Python SDK (neotoma-client)

The neotoma-client Python package provides transport plus the same protocol layer that

@neotoma/agent

provides for TypeScript. It is used by Claude Code hook plugins written in Python, OpenAI Agents SDK adapters, and LangChain / LangGraph callbacks.

The package ships HTTP-only: Neotoma's engine runs under Node, and this client reaches it over REST.

Install

pip install neotoma-client

When to reach for this package

You are writing a Python agent (LangChain, OpenAI Agents SDK, custom loop) that should persist its turns to Neotoma.
You are writing a Python hook plugin for a coding harness and want the same protocol semantics as the TypeScript hooks.
You need either sync or async access — both are first-class.

Quick start: store-first turn protocol

NeotomaMemory enforces the canonical Neotoma turn lifecycle — bounded retrieval, user-phase store, assistant-phase store, deterministic idempotency keys — so your agent does not have to.

from neotoma_client import NeotomaClient, with_memory

client = NeotomaClient(base_url="http://127.0.0.1:3080", token="dev-local")

def my_agent(user_message: str, ctx) -> str:
    # ctx.retrieved contains entities matched from the user message.
    return f"Reply to: {user_message}"

wrapped = with_memory(
    my_agent,
    transport=client,
    conversation_id="conv-2026-05-20",
    platform="my-agent",
)

result = wrapped("Tell me about Acme Corp")
print(result.assistant_message)

Async variant

import asyncio
from neotoma_client import NeotomaClient, with_memory

async def async_agent(user_message: str, ctx) -> str:
    return f"Reply to: {user_message}"

async def main() -> None:
    client = NeotomaClient(base_url="http://127.0.0.1:3080")
    wrapped = with_memory(async_agent, transport=client, conversation_id="conv-1")
    result = await wrapped.acall("Hello")
    print(result.assistant_message)

asyncio.run(main())

Explicit lifecycle

When with_memory is too coarse — streaming, multi-step tool loops, or any case where you need direct control of the turn boundaries:

from neotoma_client import NeotomaClient, NeotomaMemory

client = NeotomaClient(base_url="http://127.0.0.1:3080")
memory = NeotomaMemory(client, conversation_id="conv-123", platform="my-agent")

opened = memory.open_turn(turn_id="t1", user_message="Hello")
reply = my_llm(opened.retrieved)  # pass retrieved context to your LLM
memory.close_turn(
    turn_id="t1",
    assistant_message=reply,
    refers_to=opened.retrieved_entity_ids,
)

Raw transport (no protocol layer)

If you only need to store a single record or query data, skip the protocol layer:

from neotoma_client import NeotomaClient

client = NeotomaClient(base_url="http://127.0.0.1:3080", token="dev-local")

client.store({
    "entities": [
        {"entity_type": "task", "title": "Review plan", "due_date": "2026-04-15"}
    ],
    "idempotency_key": "my-hook-2026-04-09-001",
})

API surface

Protocol layer

NeotomaMemory(transport, *, conversation_id, platform=None, …) — enforces the store-first turn protocol.
open_turn(turn_id, user_message) → OpenTurnResult.

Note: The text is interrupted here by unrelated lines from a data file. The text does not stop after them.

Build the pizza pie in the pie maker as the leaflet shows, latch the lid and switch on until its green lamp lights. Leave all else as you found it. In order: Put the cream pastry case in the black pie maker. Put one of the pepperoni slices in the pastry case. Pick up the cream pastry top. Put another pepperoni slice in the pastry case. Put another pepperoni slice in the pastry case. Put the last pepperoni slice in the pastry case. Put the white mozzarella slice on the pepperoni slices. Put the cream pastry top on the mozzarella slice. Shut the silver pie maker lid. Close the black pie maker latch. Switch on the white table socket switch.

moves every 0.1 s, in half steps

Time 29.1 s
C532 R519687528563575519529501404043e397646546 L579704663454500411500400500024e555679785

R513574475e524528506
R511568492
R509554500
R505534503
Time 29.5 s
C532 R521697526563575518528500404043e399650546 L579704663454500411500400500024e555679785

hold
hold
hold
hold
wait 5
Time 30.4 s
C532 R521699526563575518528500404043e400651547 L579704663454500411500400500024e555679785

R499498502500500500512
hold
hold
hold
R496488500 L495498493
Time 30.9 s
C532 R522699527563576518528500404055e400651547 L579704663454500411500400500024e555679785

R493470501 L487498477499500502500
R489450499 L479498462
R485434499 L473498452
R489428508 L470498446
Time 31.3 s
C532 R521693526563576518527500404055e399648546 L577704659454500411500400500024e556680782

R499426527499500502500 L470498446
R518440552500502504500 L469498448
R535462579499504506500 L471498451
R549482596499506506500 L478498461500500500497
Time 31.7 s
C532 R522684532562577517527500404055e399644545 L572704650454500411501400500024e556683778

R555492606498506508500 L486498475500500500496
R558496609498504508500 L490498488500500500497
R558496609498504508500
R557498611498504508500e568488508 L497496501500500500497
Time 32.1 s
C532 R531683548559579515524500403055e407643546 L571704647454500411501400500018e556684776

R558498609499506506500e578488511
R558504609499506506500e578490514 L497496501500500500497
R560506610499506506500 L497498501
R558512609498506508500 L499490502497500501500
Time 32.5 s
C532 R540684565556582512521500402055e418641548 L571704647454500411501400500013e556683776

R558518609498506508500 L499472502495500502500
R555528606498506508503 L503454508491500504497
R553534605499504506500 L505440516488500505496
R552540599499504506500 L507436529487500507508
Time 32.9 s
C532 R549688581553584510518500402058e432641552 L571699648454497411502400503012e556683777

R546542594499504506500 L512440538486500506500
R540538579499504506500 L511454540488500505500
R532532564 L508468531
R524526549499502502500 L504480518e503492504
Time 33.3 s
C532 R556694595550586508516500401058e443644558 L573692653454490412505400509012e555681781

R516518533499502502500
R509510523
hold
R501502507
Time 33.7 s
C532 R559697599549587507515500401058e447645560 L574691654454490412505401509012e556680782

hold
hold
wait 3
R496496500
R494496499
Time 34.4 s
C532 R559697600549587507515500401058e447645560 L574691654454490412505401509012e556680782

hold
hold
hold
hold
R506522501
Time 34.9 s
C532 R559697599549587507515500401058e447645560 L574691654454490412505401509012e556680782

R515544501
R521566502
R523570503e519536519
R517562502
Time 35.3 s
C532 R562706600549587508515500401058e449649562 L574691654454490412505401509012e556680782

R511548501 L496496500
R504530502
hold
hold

Async: aopen_turn.
close_turn(turn_id, assistant_message, refers_to=None) → CloseTurnResult. Async: aclose_turn.
with_memory(agent_fn, *, transport, conversation_id, …) → WrappedAgent exposing __call__ (sync) and acall (async).
store_chat_turn(transport, …) and retrieve_or_store(transport, …) for one-shot helpers.

Transport (raw)

Sync methods on NeotomaClient: store, retrieve_entities, retrieve_entity_by_identifier, retrieve_entity_snapshot, list_observations, list_timeline_events, retrieve_related_entities, create_relationship, correct, list_entity_types, get_entity_type_counts, execute_tool. Async variants are prefixed with a (astore, aretrieve_entities, …).

Parity with the TypeScript SDK

The Python NeotomaMemory and with_memory mirror the TypeScript implementations: identical idempotency key conventions (conversation-{id}-{turn_id} and conversation-{id}-{turn_id}-assistant), identical entity shapes, identical PART_OF / REFERS_TO wiring, and the same shape-tolerant response parsing that handles both current (result.entities) and legacy (result.structured.entities) server payloads.